Die Behauptung: Auf dem vermeintlichen Ministeriums-Plakat ist Leonore Gewessler zu sehen, die mit der Aufschrift "Heizt der Nachbar die Wohnung über 19 Grad auf? Bitte informieren Sie mich" angeblich dazu aufruft, Nachbarn unter einer angegebenen Telefonnummer zu denunzieren.

Zuvor kursierte bereits ein ähnliches gefälschtes Plakat, mit dem Menschen in der Schweiz angeblich dazu aufgefordert wurden, ihre Nachbarn zu melden. AFP hat die Behauptung widerlegt.
Ministerium dementiert
AFP hat beim Bundesministerium für Klimaschutz, Umwelt, Energie, Mobilität, Innovation und Technologie nachgefragt. Ein BMK-Sprecher schrieb: "Das Plakat stammt nicht aus dem Klimaschutzministerium. Die Umsetzung der Energiespartipps der Kampagne basiert selbstverständlich auf Freiwilligkeit."
Die am Plakat angegebene Nummer führt außerdem nicht zu einer Hotline, bei der man Heiztemperaturen melden kann. Die Nummer gehört zum Gebäude des BMK in der Wiener Radetzkystraße. AFP hat dort am 15. September angerufen. Ein Mitarbeiter versicherte, dass ihm keine solche Aktion bekannt sei.
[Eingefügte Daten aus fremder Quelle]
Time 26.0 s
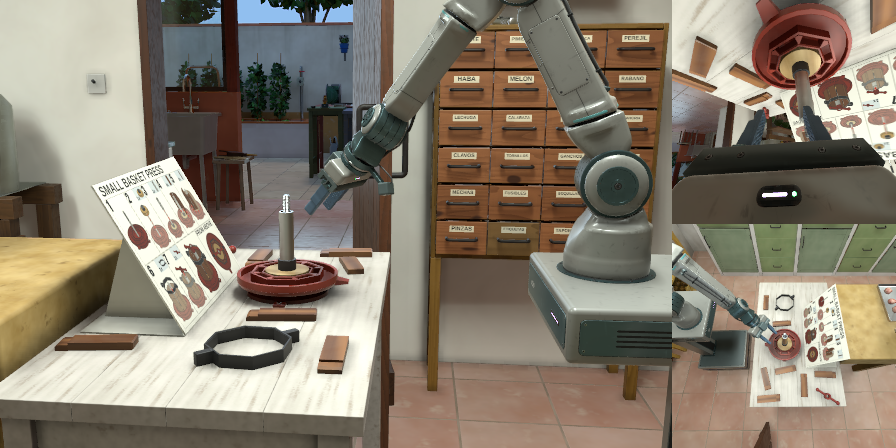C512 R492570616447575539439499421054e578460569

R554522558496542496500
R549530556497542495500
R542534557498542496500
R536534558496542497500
Energiesparpläne in Österreich
Am 12. September 2022 präsentierte Gewessler eine Energiesparkampagne namens "Mission 11", die eine Energieersparnis von elf Prozent anpeilt. Auch das Thema Heizen wird darin angesprochen. Das Ministerium empfiehlt, die Heiztemperatur um zwei Grad zu senken, Heizkörper zu entlüften und Türen zu unbeheizten Räumen zu schließen.
Die Sujets der Kampagne unterscheiden sich bereits optisch vom aktuell geteilten angeblichen BMK-Plakat. Die "Mission11"-Kampagne setzt auf große Druckschrift in vielen Farben, das vermeintliche Plakat verwendet hingegen ein Foto, das die Ministerin auf der Ministeriumswebsite und auf Facebook als ihr Profilfoto benutzt.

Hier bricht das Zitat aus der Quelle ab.